Aquilo que perdi
“A arte de perder não é nenhum mistério;
Tantas coisas contêm em si o acidente
De perdê-las, que perder não é nada sério.” - Elizabeth Bishop
Elizabeth Bishop tem um poema chamado “A arte de perder”, no qual pode-se perceber que o “ato de perder” relaciona-se com a arte, porque a perda pode ser inexplicável, silenciosa e precisa necessariamente ser aprendida.
Pode ser provável que o poema de Elizabeth Bishop tenha a intenção de mostrar a si mesma que o ato de perder é irrelevante. Ela demonstra um modo de lidar com a perda, “reconhecendo as pequenas coisas que perdemos todos os dias e olhando para o panorama geral da vida e todas as coisas que perdemos que são, objetivamente, não desastrosas (...)”.
Por isso, vou escrever sobre a minha arte de perder. Destarte, por mais que elas sejam desastrosas, ambas contém a arte da perda.
Eu poderia passar muito tempo aqui, afinal, já perdi muitas amizades que eu considerava. Muitas pessoas. Não apenas para a perda natural da vida, que talvez seja em algum sentido mais fácil de aceitar. Às vezes perdi porque simplesmente o tempo separou.
Acho que a principal perda que, talvez, seja a mais dolorosa possível tenha sido meu melhor amigo. Foi uma perda natural, eu não esperava que fosse acontecer, por mais que ele tivesse idade suficiente para isso. Não escrevo muito sobre ele, porque não quero que seja dito os verbos no passado. Como se já tivesse superado. Certamente, eu nunca vou aceitar que ele está apenas no que medito. E, prometo, aqui eternizar. Para nunca o pretérito utilizar.
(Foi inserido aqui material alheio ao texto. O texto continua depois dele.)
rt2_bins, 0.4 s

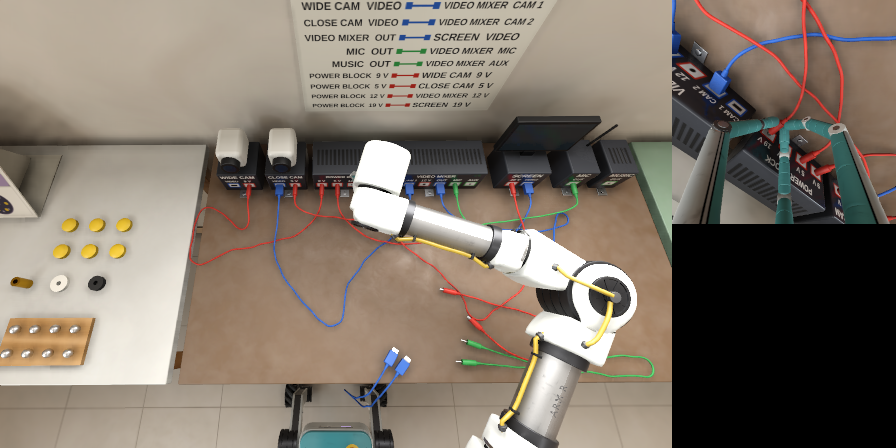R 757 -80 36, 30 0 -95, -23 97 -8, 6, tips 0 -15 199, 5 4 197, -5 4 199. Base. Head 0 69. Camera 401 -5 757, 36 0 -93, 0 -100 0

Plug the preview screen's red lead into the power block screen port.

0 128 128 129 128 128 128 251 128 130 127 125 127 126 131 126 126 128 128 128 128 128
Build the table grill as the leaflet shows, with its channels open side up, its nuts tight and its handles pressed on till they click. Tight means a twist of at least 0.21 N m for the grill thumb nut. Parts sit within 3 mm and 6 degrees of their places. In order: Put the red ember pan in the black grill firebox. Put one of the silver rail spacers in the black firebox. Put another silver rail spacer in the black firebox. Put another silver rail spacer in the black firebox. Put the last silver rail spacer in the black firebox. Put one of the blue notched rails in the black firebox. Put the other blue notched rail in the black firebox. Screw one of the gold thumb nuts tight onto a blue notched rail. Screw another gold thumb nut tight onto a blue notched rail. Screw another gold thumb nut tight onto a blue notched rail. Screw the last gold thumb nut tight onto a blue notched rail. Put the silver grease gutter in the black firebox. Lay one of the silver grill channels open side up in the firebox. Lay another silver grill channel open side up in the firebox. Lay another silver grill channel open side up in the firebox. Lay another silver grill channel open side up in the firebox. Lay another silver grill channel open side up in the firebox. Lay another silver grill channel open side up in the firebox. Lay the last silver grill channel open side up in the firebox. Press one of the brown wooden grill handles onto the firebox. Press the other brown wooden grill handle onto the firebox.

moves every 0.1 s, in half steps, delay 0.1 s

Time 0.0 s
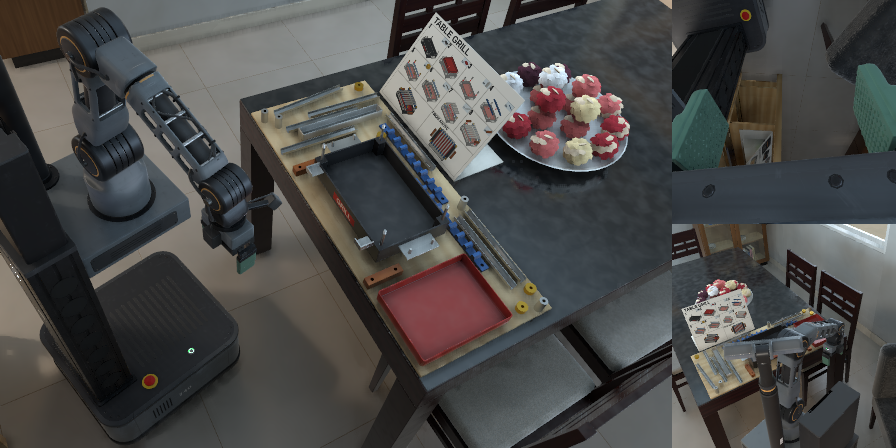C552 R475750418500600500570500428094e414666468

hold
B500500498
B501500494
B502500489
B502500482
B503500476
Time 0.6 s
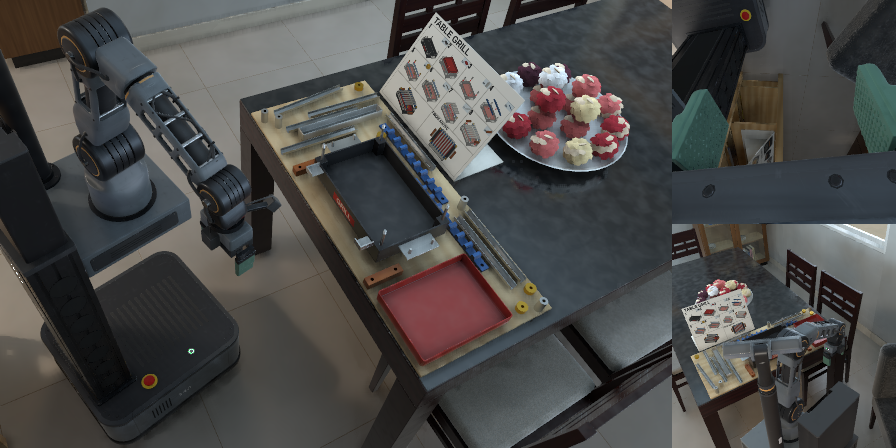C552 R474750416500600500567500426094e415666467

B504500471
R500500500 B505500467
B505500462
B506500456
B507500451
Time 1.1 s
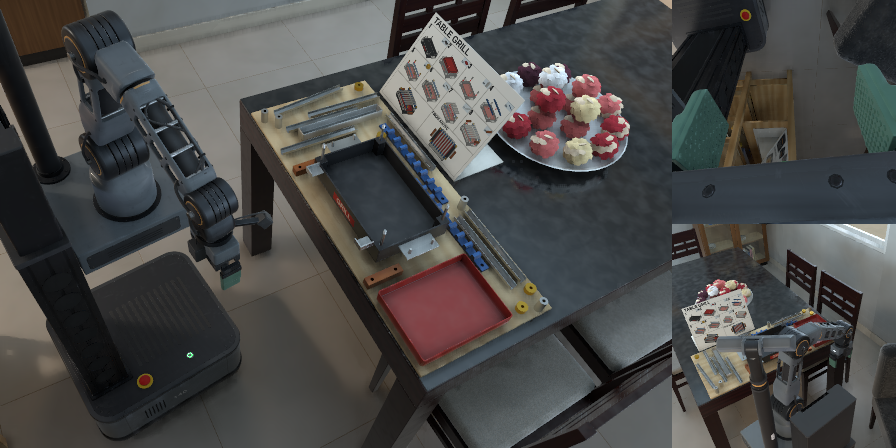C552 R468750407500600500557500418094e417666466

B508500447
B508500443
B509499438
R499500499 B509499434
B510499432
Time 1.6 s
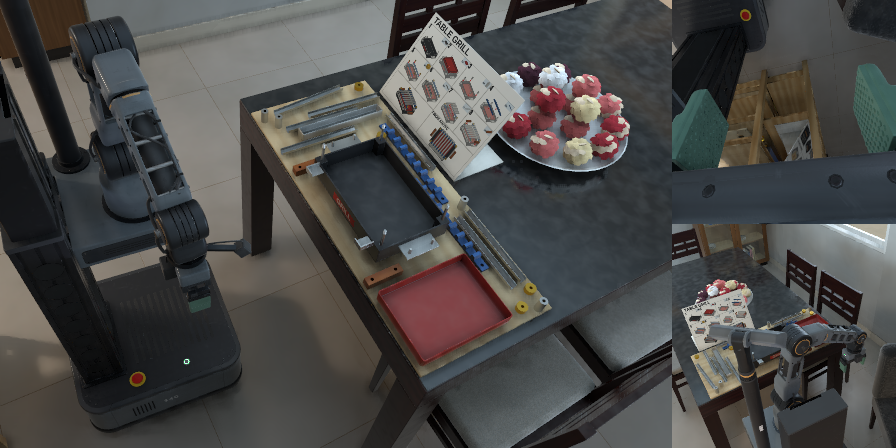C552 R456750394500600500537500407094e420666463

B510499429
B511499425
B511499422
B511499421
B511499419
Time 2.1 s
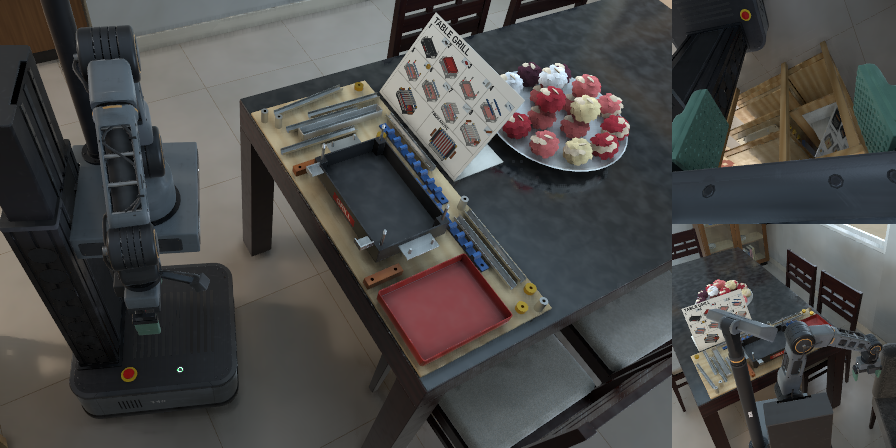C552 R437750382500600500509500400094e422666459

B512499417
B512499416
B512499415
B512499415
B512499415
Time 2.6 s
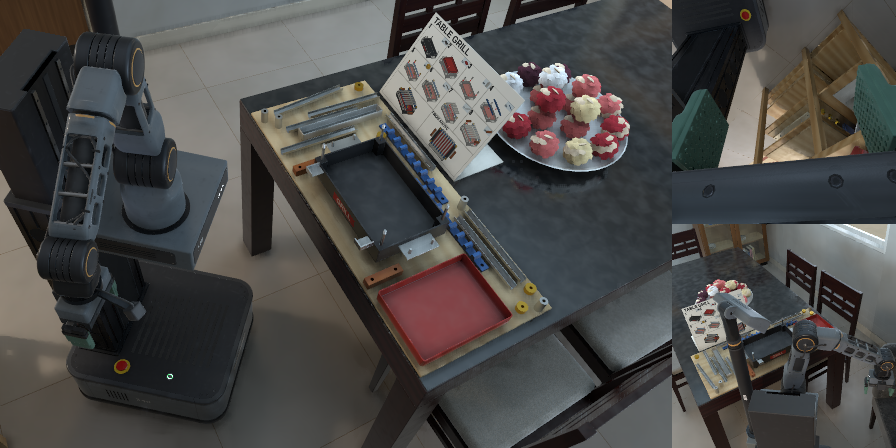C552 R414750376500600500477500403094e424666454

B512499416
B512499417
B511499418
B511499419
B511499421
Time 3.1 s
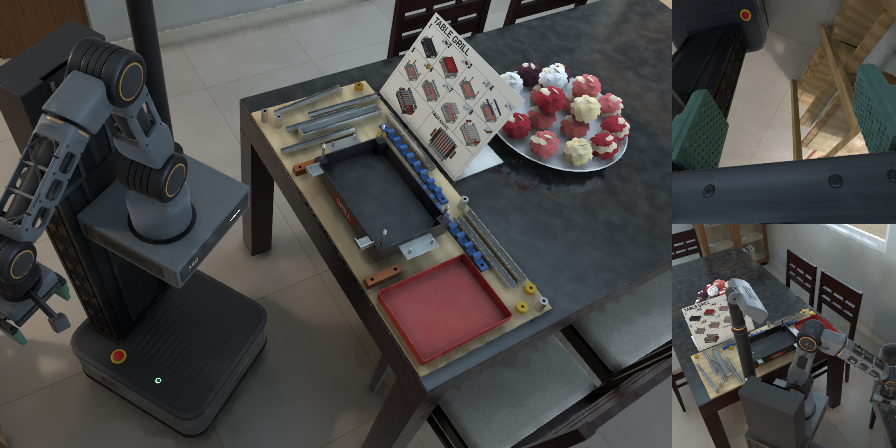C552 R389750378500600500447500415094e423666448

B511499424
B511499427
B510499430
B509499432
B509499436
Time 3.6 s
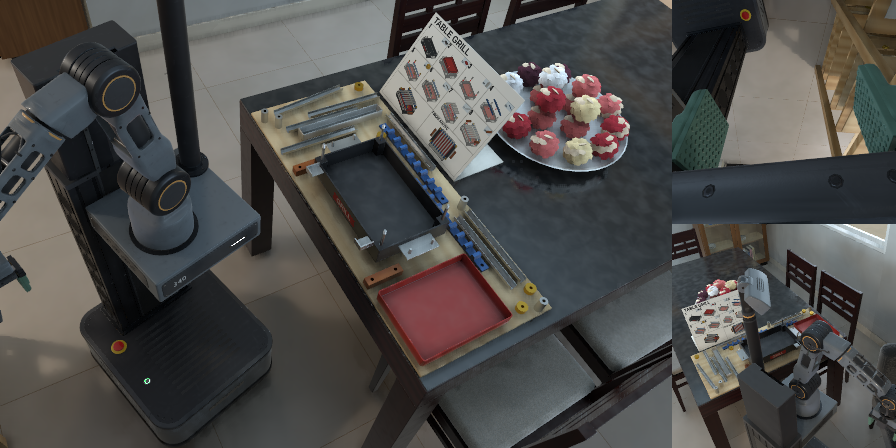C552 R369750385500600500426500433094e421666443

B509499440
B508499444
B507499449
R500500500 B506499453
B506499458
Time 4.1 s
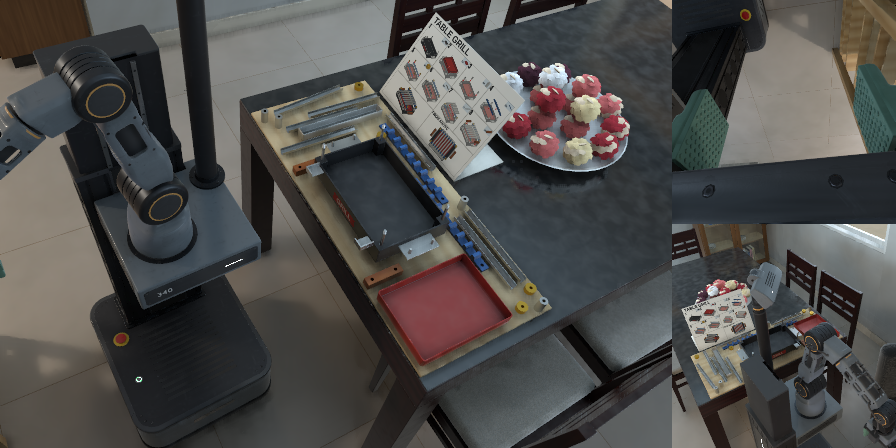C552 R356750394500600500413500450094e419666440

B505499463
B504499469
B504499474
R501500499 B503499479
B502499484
Com ele, perdi as minhas idas ao asilo. Ninguém nunca me perguntou porque parei de ir, mas eu simplesmente não consigo pisar lá. Eu não consigo nem passar em frente. Eu espero que algum dia, essa arte me faça enfrentar esse luto interminável.
Logo em seguida, perdi meus amigos. Ou pelo menos, aqueles que acreditava que eram. Eu gostava de zoar no grupo e bancar a mãe. Esses dias a minha irmã disse que vou "precisar ter uns 500 filhos para gastar essa energia que tem. Se você tiver só um, eu vou ter dó dele”. Porque, realmente, eu tenho muita energia e nunca tinha reparado nisso. Acho que essa época que perdi me deixou bem claro isso.
Por mais que, muitas vezes, olho com bom olhar para eles, não sinto tanta falta. Sei que cada um seguiu por um caminho diferente e só alguns restaram. Mas, já não é a mesma coisa. Não me sinto bem quando falo com algum deles, então prefiro deixá-los para arte. Que ela cuide de mantê-los bem na minha memória.
Perdi literalmente todos os meus amigos, que acreditava mesmo que eram reais. Não tem um que sobrou e isso é horrível. Passei um tempo lamentando a perda, xingando, depois procurando por eles, depois xingando de novo e, por fim, aceitando. Como disse Caio Fernando Abreu, perder alguém na vida “dói mais fundo - porque se poderia ter, já que está vivo.”. Demora tempo para aceitar essas perdas, mas basta aceitar que as coisas mudaram e seguir.
A arte de perder, também contém em si o renovar. Perder significa necessariamente encontrar novos caminhos, porque se você perdeu o seu, precisará ter algo para substituí-lo. Encontrar outro livro, com outros personagens e escrever outra história. Tive que sair com uma amiga (que tive que reviver também) para fazer pelo menos alguns. Mas nunca é a mesma coisa, você conversa com pessoas e entra em grupos, mas aquele nunca é o seu. Não até torná-lo seu.
Enfim, a experiência de perder é necessária, porque faz parte do caminhar da vida e é, desse modo, que se encontram novas formas de continuá-la.